Mohamed Amroune

Personal information
- Full name: Mohamed Seif Edine Amroune
- Date of birth: 25 May 1983 (age 42)
- Place of birth: Constantine, Algeria
- Height: 1.82 m (6 ft 0 in)
- Position: Forward

Senior career*
- Years: Team / Apps / (Gls)
- 2003–2005: CS Constantine / - / (-)
- 2005–2007: CR Belouizdad / - / (-)
- 2007–2009: RAEC Mons / 1 / (0)
- 2009–2010: MSP Batna / 6 / (1)
- 2010–2011: MO Constantine / - / (-)
- 2011–2012: CR Belouizdad / 5 / (1)

International career^{‡}
- 2007: Algeria / 1 / (0)

= Mohamed Amroune =

Algerian football player (born 1983)

Mohamed Seif Edine Amroune (محمد سيف الدين عمرون; born 25 May 1983) is an Algerian football player.

==Club career==
In 2003, Amroune began his senior career with his hometown club of CS Constantine. In 2005, he joined CR Belouizdad.

===RAEC Mons===
In July 2007, Amroune went on trial with Belgian club S.V. Zulte Waregem. However, two days later, he signed a four-year contract with another Belgian club, R.A.E.C. Mons. On 12 August 2008 he made his debut for the club as a substitute in the 78th minute in a league game against Mechelen. On 5 January 2009 Amroune left the club after agreeing to terminate his contract by mutual consent. He made just one appearance during his time with the club, after failing to recover properly from his injury.

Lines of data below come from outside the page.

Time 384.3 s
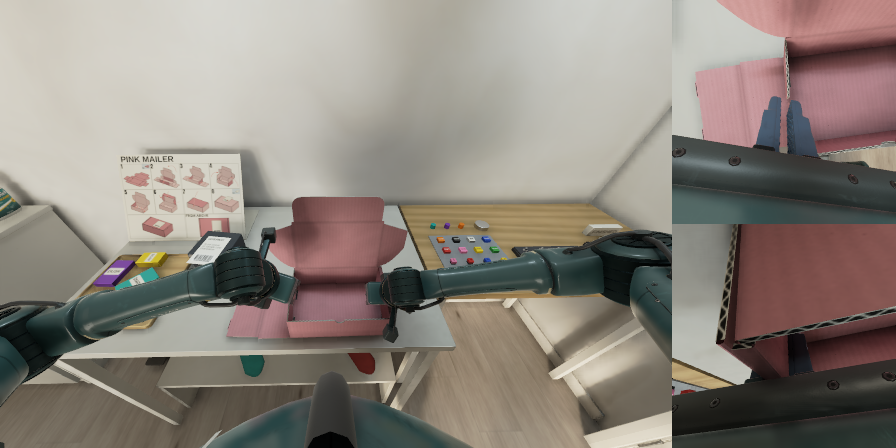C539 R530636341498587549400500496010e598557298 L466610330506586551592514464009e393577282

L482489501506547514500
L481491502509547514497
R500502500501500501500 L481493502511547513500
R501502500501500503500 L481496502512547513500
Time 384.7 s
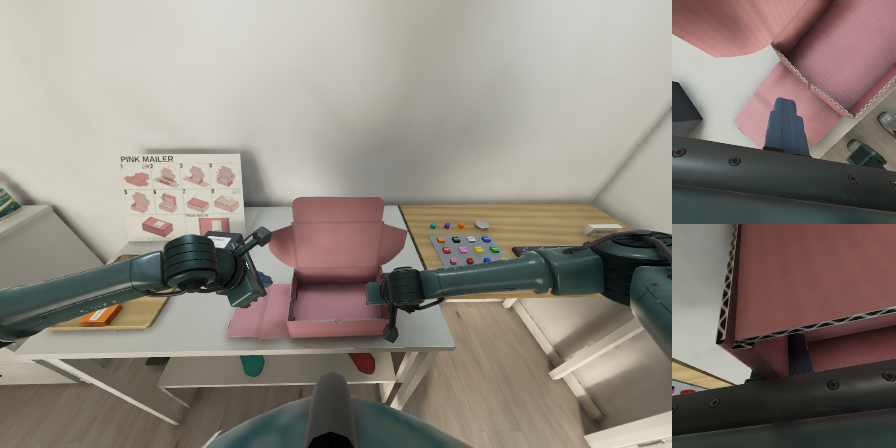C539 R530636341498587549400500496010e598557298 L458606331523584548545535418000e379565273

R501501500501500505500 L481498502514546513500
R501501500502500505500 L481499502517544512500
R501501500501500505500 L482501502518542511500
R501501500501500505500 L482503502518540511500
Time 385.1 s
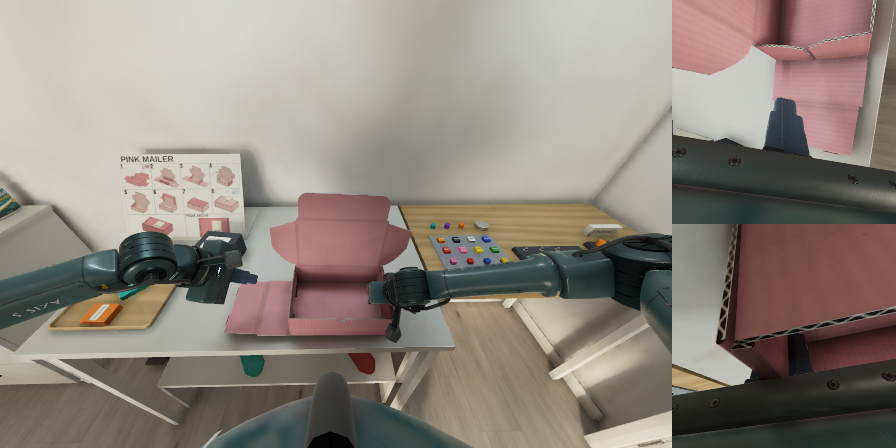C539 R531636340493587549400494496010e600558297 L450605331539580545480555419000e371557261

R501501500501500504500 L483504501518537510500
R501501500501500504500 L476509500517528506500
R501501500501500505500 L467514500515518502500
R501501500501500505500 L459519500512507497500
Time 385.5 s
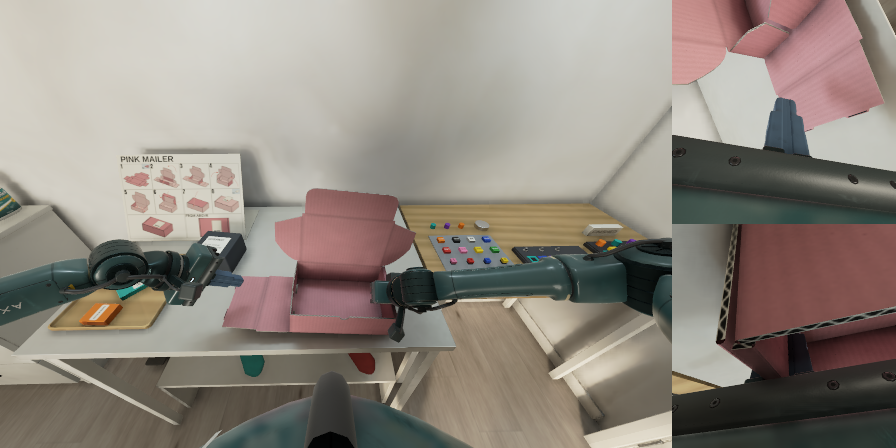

On 17 January 2009 Amroune went on trial with Portuguese club Naval. In July 2009, Amroune went on trial with French Championnat National side Troyes.

==International career==
On 24 March 2007 Amroune made his debut for the Algerian National Team in a 2008 Africa Cup of Nations qualifier against Cape Verde. Amroune started the game on the bench and replaced Hamer Bouazza in the 88th minute as Algeria won the game 2–0.